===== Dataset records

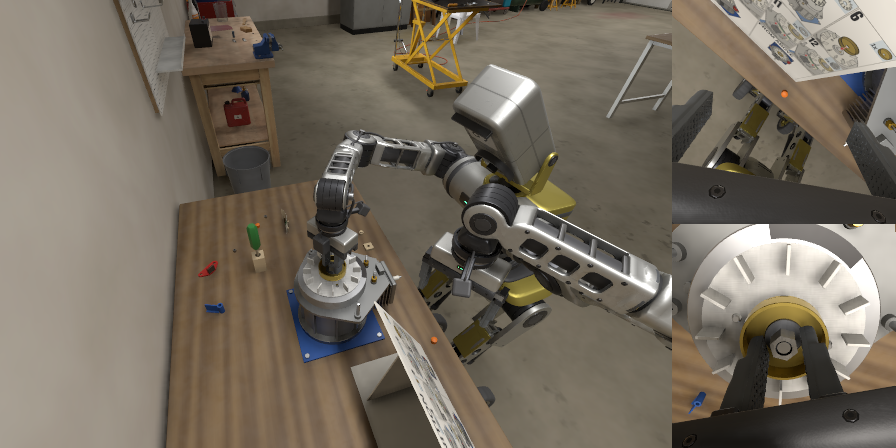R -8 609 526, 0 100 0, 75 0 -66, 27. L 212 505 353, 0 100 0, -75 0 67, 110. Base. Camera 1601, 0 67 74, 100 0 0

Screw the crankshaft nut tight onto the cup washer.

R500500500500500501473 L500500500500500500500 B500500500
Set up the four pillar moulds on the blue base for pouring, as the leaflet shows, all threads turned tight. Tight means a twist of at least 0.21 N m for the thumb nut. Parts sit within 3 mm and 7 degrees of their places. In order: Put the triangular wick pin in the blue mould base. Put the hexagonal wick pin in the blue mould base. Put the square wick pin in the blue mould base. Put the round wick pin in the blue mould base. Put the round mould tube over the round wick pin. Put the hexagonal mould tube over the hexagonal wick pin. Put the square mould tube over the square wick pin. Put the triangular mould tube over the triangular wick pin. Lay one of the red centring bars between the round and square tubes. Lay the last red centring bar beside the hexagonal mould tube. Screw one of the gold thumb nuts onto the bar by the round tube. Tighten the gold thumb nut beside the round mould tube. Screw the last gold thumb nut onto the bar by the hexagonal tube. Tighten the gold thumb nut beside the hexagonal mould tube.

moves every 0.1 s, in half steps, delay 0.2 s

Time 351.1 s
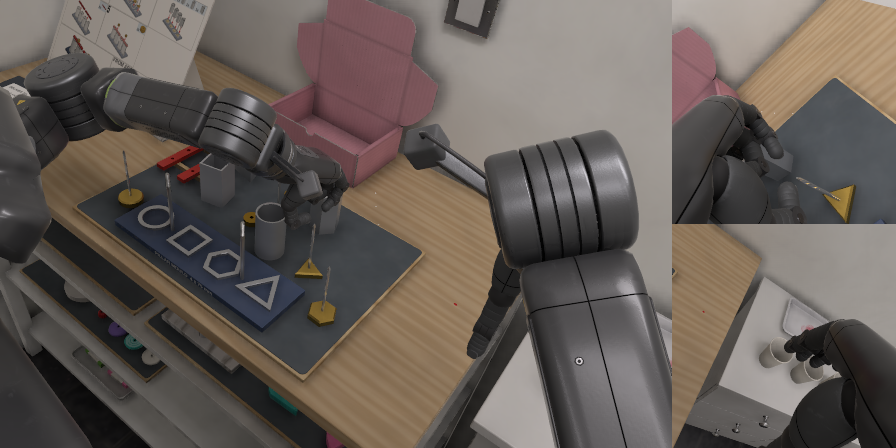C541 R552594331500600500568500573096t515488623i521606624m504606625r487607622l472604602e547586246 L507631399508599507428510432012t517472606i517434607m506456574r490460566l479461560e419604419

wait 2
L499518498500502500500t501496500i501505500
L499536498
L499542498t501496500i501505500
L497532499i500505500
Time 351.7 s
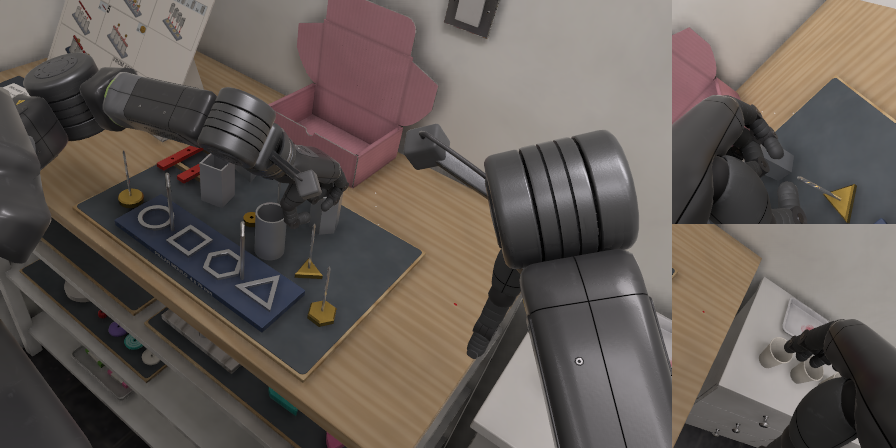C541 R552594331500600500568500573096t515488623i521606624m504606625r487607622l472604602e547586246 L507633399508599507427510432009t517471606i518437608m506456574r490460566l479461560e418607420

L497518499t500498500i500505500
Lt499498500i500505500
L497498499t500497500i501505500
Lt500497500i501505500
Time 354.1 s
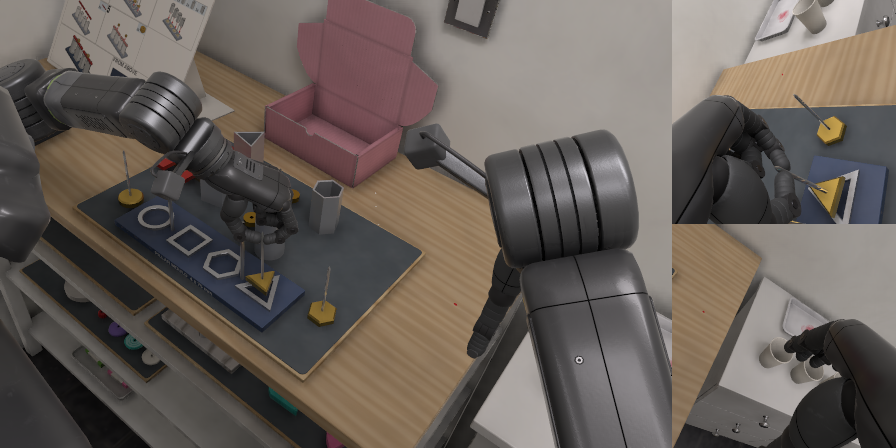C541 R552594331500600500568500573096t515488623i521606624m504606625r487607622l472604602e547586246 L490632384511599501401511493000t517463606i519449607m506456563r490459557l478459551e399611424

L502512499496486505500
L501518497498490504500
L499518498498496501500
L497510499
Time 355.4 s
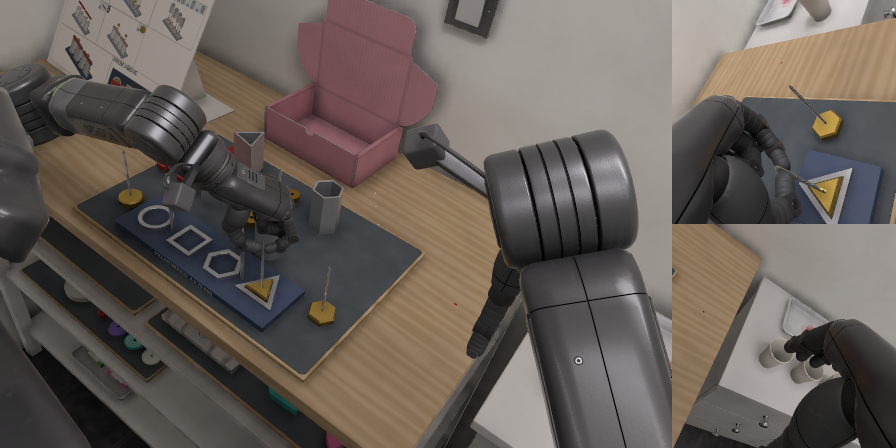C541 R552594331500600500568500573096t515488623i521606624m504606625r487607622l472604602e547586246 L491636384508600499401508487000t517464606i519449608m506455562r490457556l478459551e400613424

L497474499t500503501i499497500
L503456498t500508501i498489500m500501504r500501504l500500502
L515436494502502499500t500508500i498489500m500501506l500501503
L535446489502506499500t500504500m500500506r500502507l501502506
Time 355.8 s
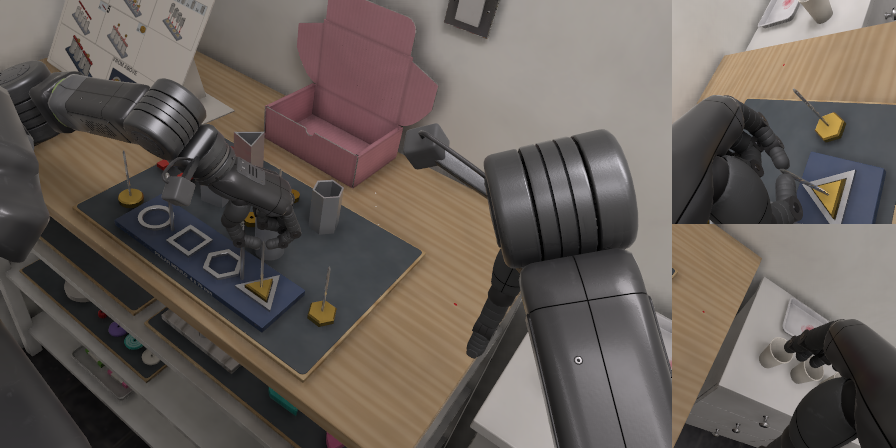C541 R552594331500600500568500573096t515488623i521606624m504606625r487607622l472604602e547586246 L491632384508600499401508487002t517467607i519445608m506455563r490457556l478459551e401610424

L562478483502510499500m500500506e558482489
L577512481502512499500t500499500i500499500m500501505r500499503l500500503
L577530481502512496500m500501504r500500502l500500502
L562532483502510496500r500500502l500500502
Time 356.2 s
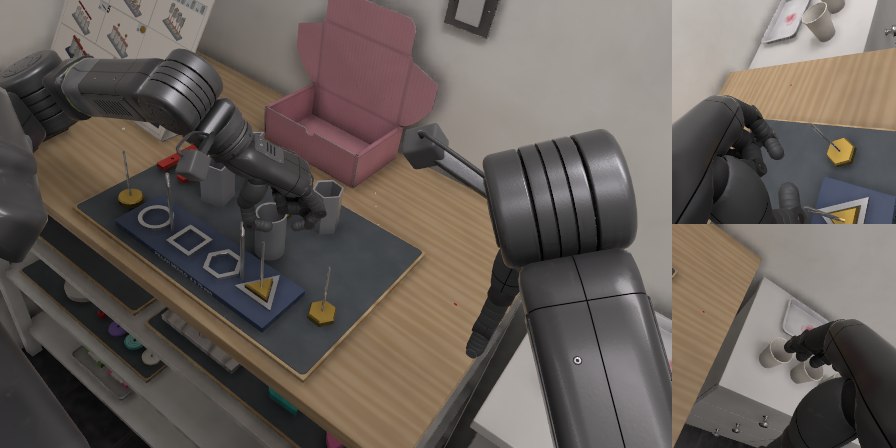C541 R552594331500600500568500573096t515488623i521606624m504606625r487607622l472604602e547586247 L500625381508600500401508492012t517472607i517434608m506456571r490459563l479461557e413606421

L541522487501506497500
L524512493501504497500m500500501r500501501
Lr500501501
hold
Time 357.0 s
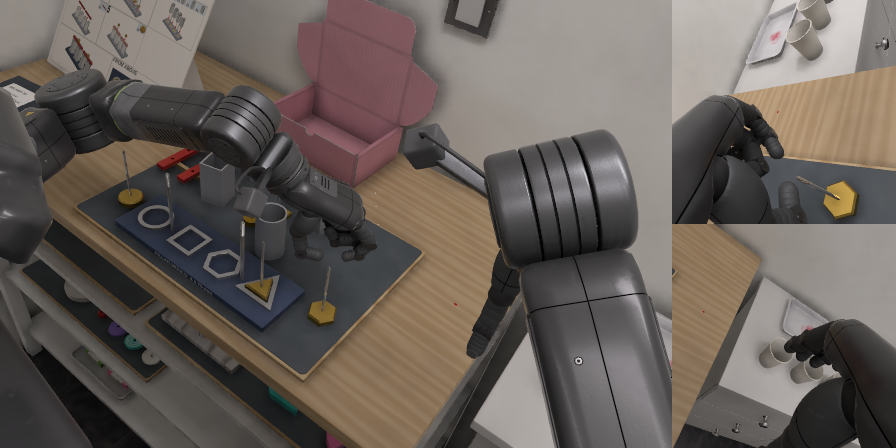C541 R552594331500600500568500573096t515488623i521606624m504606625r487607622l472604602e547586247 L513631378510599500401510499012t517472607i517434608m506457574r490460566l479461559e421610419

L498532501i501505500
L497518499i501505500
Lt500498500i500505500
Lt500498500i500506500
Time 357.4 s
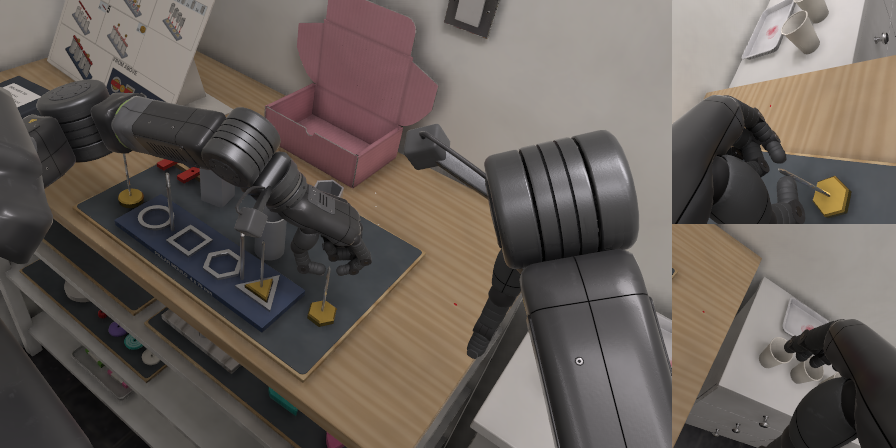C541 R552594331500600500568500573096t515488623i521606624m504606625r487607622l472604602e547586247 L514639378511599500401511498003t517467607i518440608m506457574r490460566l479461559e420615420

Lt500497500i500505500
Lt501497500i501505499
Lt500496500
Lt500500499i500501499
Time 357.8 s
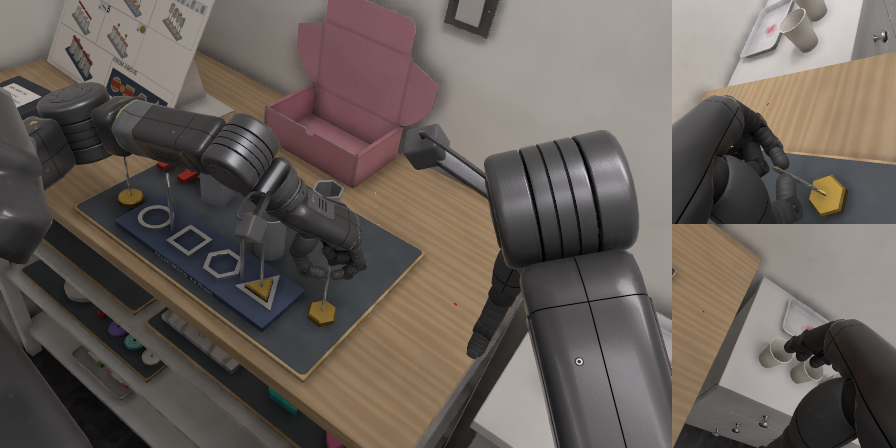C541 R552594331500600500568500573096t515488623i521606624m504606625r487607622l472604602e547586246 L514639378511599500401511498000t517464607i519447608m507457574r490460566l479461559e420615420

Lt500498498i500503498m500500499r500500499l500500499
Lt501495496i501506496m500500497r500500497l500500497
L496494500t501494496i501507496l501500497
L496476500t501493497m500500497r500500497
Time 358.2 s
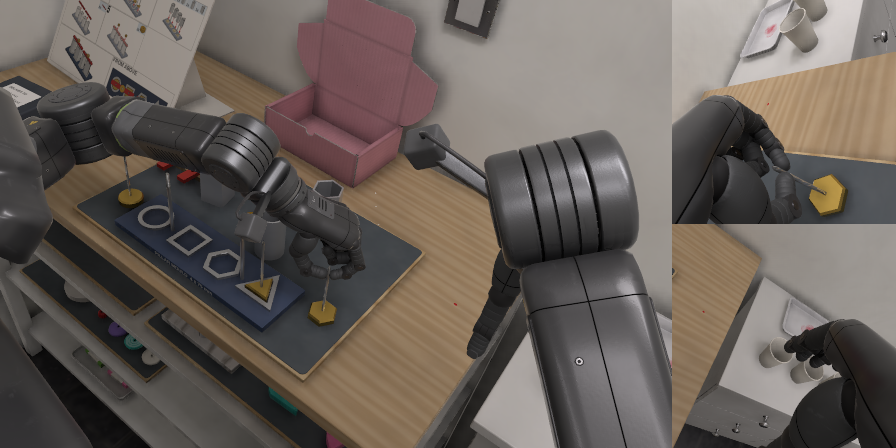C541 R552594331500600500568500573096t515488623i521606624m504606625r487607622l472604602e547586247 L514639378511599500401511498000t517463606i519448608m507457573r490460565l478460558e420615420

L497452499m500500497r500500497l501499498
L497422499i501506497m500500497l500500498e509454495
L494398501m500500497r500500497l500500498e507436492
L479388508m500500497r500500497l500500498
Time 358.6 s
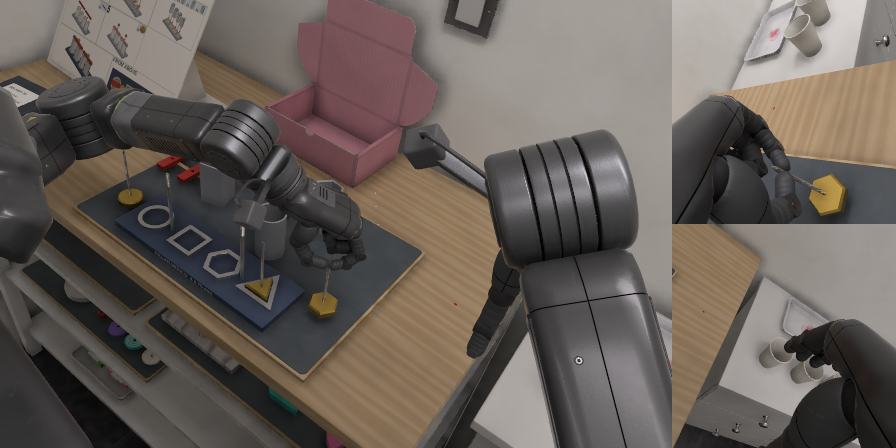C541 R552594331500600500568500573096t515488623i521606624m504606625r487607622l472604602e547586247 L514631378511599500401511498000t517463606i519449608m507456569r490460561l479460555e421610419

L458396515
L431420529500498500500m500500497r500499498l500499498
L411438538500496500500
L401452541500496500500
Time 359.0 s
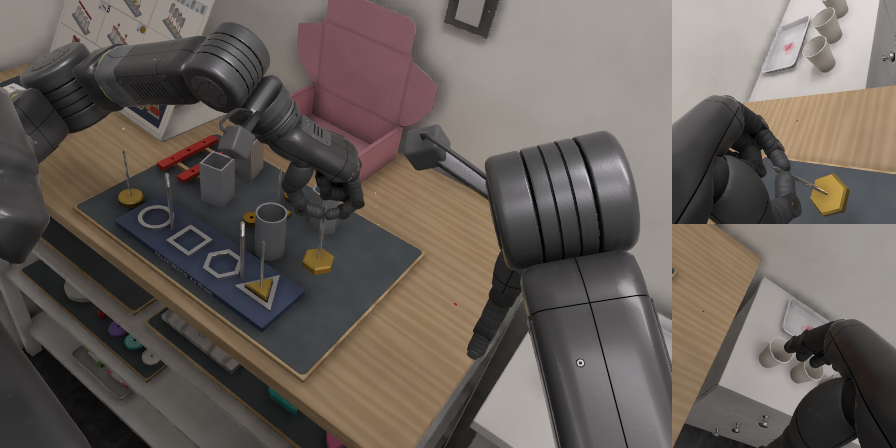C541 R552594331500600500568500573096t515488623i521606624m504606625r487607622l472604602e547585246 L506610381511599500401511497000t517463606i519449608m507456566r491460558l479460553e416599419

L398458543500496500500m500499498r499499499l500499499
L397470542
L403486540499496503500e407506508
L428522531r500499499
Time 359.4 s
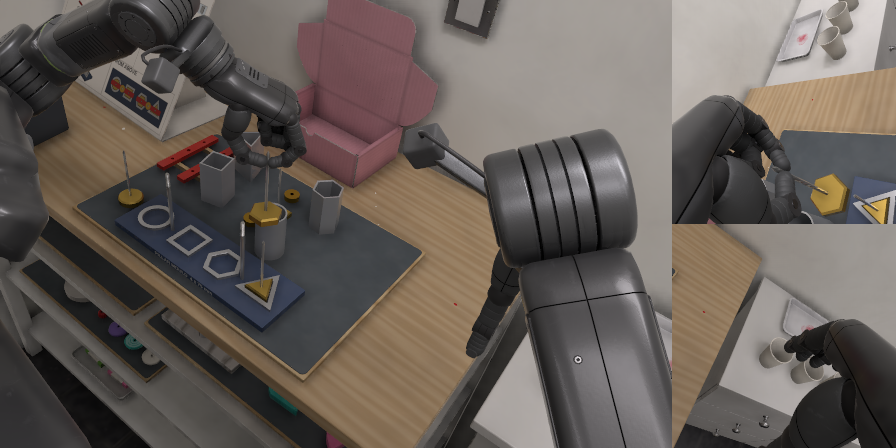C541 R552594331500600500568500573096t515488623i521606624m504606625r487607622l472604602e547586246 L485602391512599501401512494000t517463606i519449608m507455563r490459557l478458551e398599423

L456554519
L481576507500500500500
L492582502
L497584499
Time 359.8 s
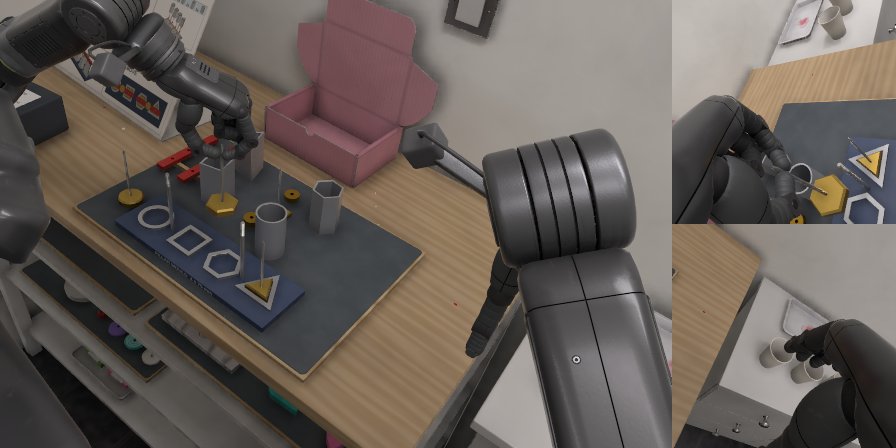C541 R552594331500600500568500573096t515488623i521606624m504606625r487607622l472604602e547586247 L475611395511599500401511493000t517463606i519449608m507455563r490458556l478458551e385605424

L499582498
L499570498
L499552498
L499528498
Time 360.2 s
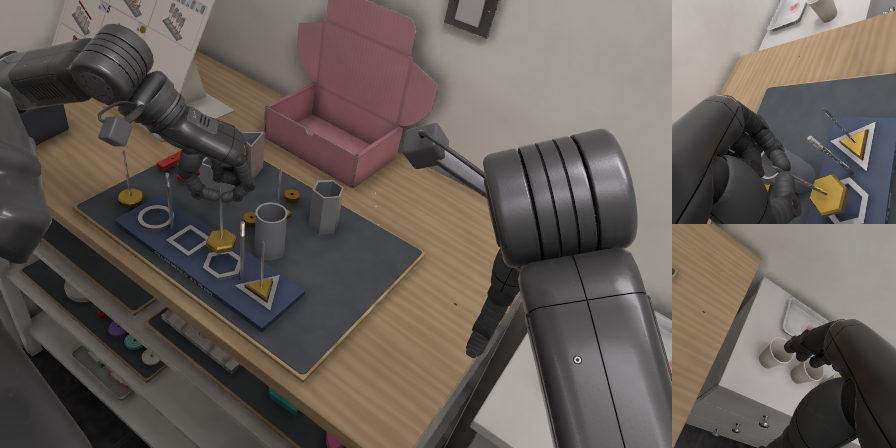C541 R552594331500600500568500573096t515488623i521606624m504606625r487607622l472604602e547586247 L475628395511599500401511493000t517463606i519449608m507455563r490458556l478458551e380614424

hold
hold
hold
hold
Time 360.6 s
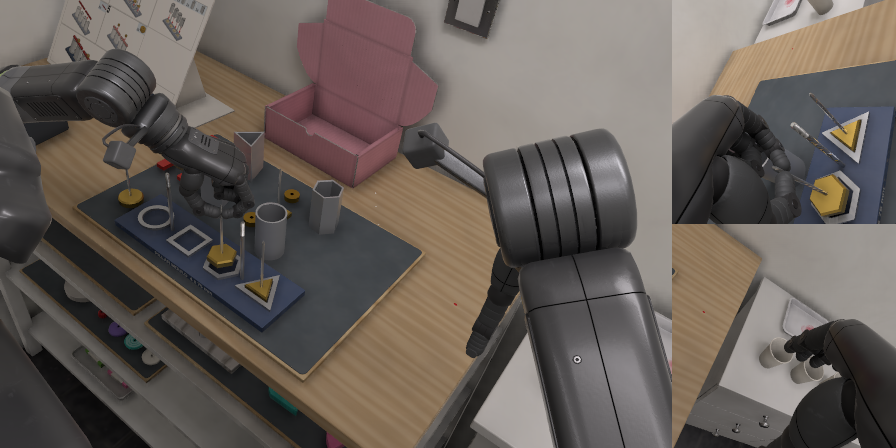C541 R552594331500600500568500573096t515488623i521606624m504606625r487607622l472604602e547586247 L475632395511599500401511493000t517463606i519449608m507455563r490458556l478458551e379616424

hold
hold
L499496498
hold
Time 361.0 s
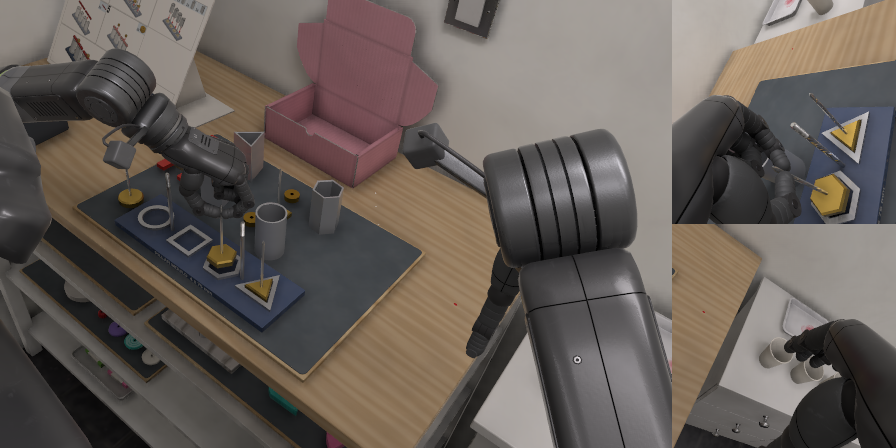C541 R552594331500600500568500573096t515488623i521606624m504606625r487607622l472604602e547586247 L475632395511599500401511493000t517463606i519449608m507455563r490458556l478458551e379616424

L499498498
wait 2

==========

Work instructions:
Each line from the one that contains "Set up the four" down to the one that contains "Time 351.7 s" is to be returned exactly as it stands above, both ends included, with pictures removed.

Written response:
Set up the four pillar moulds on the blue base for pouring, as the leaflet shows, all threads turned tight. Tight means a twist of at least 0.21 N m for the thumb nut. Parts sit within 3 mm and 7 degrees of their places. In order: Put the triangular wick pin in the blue mould base. Put the hexagonal wick pin in the blue mould base. Put the square wick pin in the blue mould base. Put the round wick pin in the blue mould base. Put the round mould tube over the round wick pin. Put the hexagonal mould tube over the hexagonal wick pin. Put the square mould tube over the square wick pin. Put the triangular mould tube over the triangular wick pin. Lay one of the red centring bars between the round and square tubes. Lay the last red centring bar beside the hexagonal mould tube. Screw one of the gold thumb nuts onto the bar by the round tube. Tighten the gold thumb nut beside the round mould tube. Screw the last gold thumb nut onto the bar by the hexagonal tube. Tighten the gold thumb nut beside the hexagonal mould tube.

moves every 0.1 s, in half steps, delay 0.2 s

Time 351.1 s
C541 R552594331500600500568500573096t515488623i521606624m504606625r487607622l472604602e547586246 L507631399508599507428510432012t517472606i517434607m506456574r490460566l479461560e419604419

wait 2
L499518498500502500500t501496500i501505500
L499536498
L499542498t501496500i501505500
L497532499i500505500
Time 351.7 s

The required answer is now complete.